Completing our documentation
We mentioned in Session 3 that the README file should contain the following (sections we have already filled in are crossed out):
Project titleProject Description- How to install and run the project
- How to use the project
Credits and acknowledgements
You can now add some details for number three, How to install and run the project; keep it short and simple, like this:
Create a virtual environment with pip available. From within this env, simply run the
pip install
command with the url of the desired packaged binary:
bash python -m pip install https://github.com/murphyqm/swd3-testing-ghcodespaces-demo-repo/releases/download/v0.0.1-alpha.2/hypot-0.0.1.tar.gz
You can test that it has installed correctly by running:
bash python -c "import hypot.calc;print(hypot.calc.squared(2))"

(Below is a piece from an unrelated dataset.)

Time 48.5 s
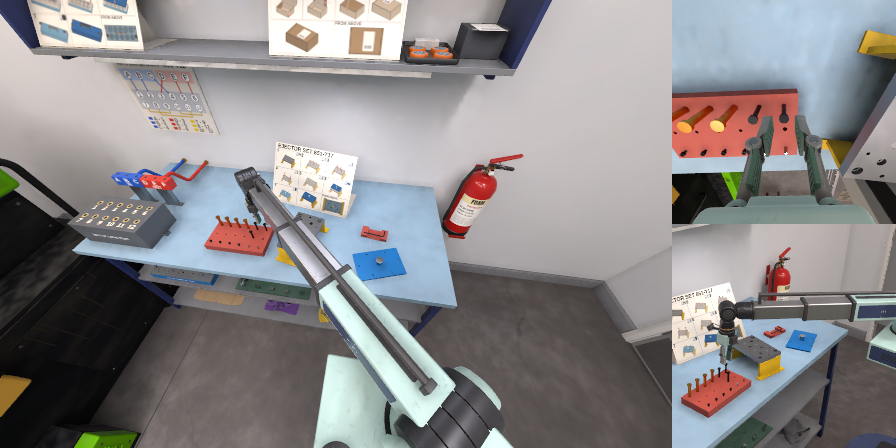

You can add this in to both your README file and into your docs by adding a markdown snippet like this (edited to point to your specific URL):
# To install the package with pip
Create a virtual environment with pip available. From within this env, simply run the `pip install` command with the url of the desired packaged binary:
```bash
python -m pip install https://github.com/murphyqm/swd3-testing-ghcodespaces-demo-repo/releases/download/v0.0.1-alpha.2/hypot-0.0.1.tar.gz
```
You can test that it has installed correctly by running:
bash
```
python -c "import hypot.calc;print(hypot.calc.squared(2))"
```
For the How to use the project section, you can give a brief outline of the maths behind the code, give an example of useage, and explain how you want people to cite the code if they do use it. You can add in your Zenodo DOI badge here, and an example citation, and point people to your CITATION.ctf
file if they would prefer that format. See this library guide on how to format a code citation.
Citation file
In addition to describing in your README how you want people to cite your code, you can additionally provide a citation file. Use this tool to generate a ctf file for your code. You can also use the converter at the previous link to convert your ctf file into a BibTex entry and other formats that might be useful to have in your repository.